These are the key concepts you need to understand to accurately answer the question.

Partial Derivatives
Understanding the concept of partial derivatives is crucial in multivariable calculus. They allow us to examine how a function changes as we alter each individual variable, holding the others constant.
Partial derivatives are similar to ordinary derivatives but are applied to functions with two or more variables. In our example, the function is dependent on two variables, \(x\) and \(y\). Thus, the partial derivatives \(f_x\) and \(f_y\) tell us how the function changes with respect to \(x\) and \(y\) respectively. By calculating these, we gain insight into how the function's surface tilts in each direction.

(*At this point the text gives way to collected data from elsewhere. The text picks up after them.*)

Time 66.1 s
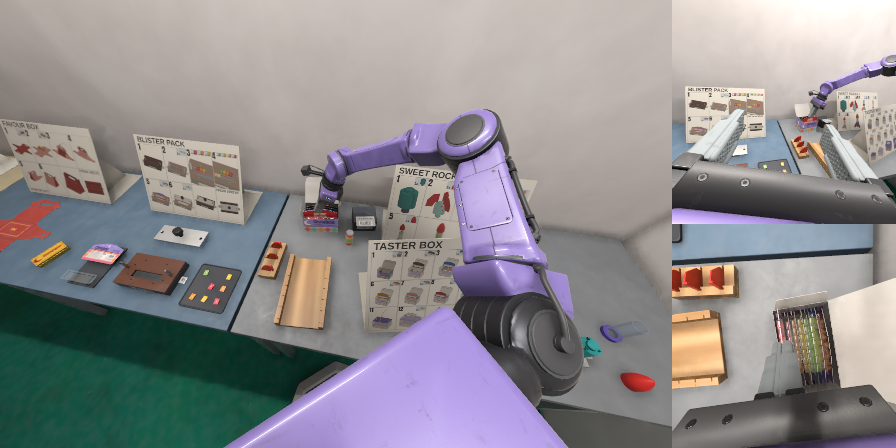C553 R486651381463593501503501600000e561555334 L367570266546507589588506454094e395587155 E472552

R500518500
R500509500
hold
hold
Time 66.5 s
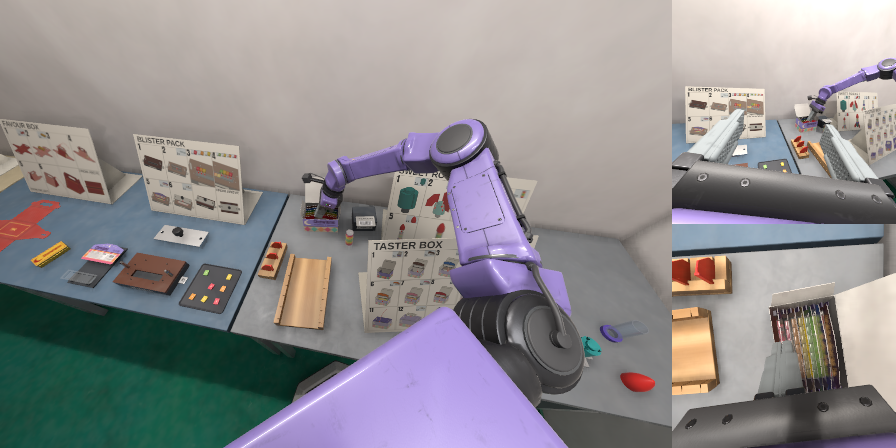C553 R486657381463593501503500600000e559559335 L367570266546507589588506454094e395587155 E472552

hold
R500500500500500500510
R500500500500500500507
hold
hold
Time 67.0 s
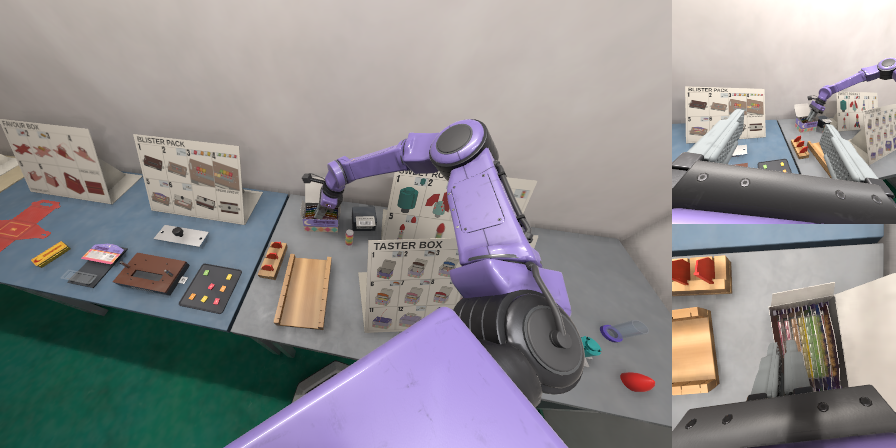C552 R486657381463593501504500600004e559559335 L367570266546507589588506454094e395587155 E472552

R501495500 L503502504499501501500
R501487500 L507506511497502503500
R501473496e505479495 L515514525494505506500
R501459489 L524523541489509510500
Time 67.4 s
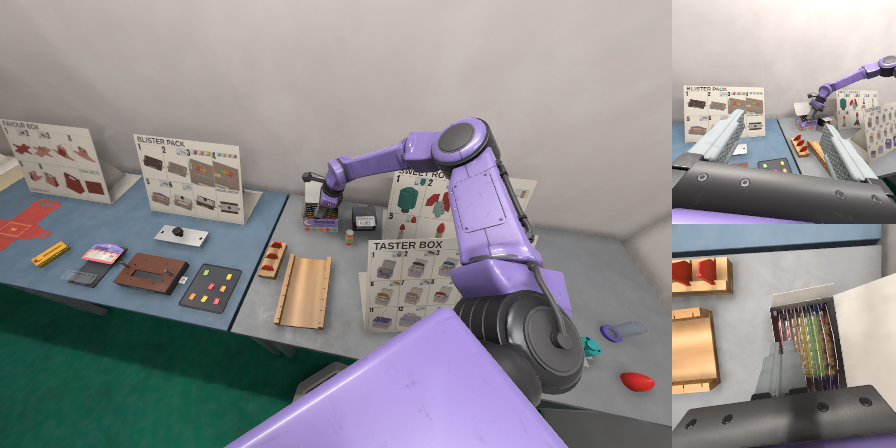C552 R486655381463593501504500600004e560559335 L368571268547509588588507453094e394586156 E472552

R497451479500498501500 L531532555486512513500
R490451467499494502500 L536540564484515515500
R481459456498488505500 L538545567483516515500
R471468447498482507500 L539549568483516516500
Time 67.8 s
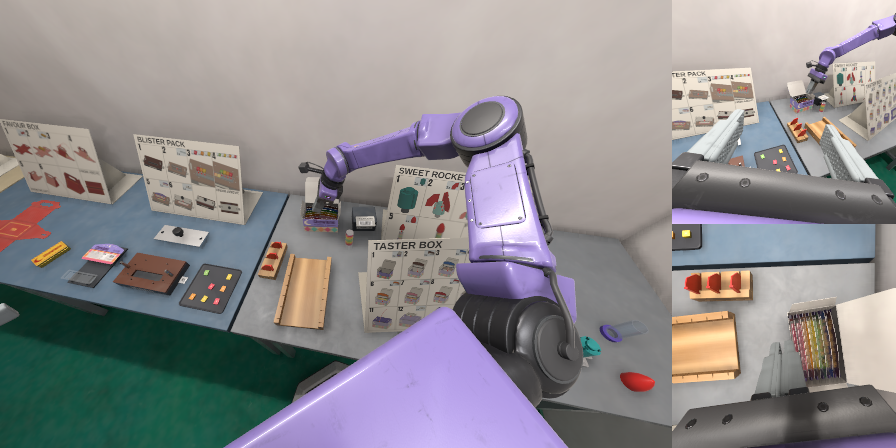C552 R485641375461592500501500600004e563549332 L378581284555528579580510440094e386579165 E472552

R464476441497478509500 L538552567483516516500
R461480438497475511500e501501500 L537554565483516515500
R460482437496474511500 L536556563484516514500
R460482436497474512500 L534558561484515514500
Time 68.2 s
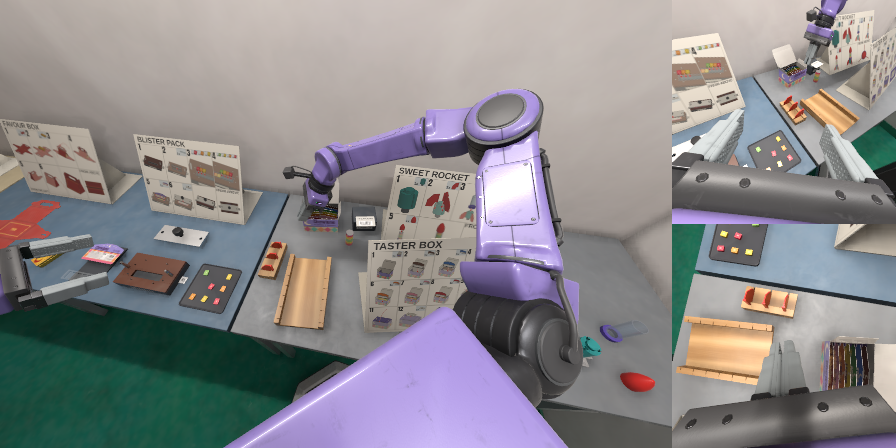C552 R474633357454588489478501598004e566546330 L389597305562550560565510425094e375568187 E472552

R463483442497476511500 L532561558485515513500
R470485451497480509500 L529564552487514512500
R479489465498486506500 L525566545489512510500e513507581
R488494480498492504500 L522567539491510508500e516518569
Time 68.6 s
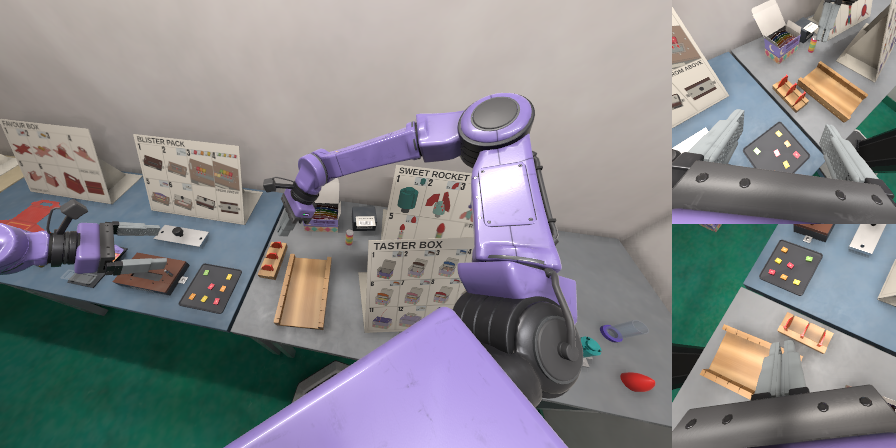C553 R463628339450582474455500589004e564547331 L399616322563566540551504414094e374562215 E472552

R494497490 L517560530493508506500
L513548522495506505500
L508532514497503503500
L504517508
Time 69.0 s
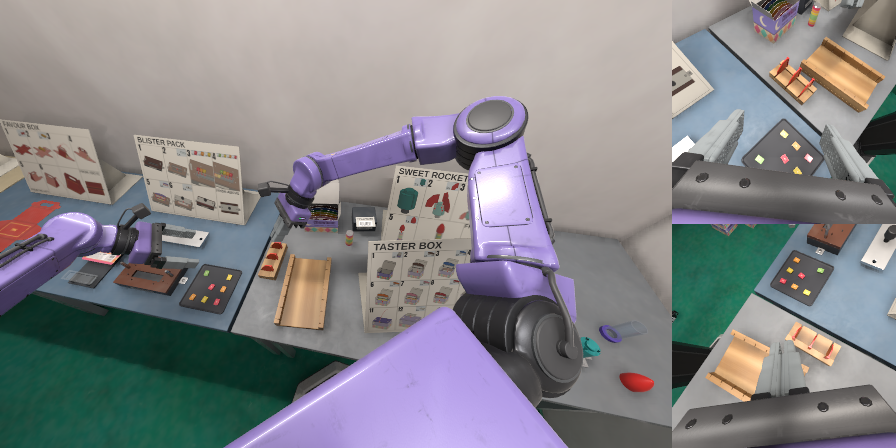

When we set these derivatives to zero, we find points that could represent peaks, valleys, or saddle points in the function's surface – points where the function does not slope in any direction.
Critical Points
Critical points are essential in calculus optimization since they represent spots where the function may achieve a local maximum, local minimum or a saddle point.
To find critical points, we solve the system of equations formed by setting each first partial derivative to zero.
In the provided example, by solving the system, we determine that there is a critical point at \((1, 0)\). These points are important because they potentially identify peaks or troughs on the function surface. Properly identifying and classifying critical points is the backbone of optimizing functions in calculus.
Hessian Determinant
The Hessian determinant is a powerful tool used to classify critical points. This calculation helps us understand the nature of these points – whether they are local minima, local maxima, or saddle points.
The Hessian matrix is made from the second partial derivatives of a function and is used to compute the Hessian determinant, \(H\). For a function of two variables, like ours, \(H\) is calculated as \[H = f_{xx}f_{yy} - (f_{xy})^2\] where \(f_{xx}\), \(f_{yy}\), and \(f_{xy}\) are the second partial derivatives.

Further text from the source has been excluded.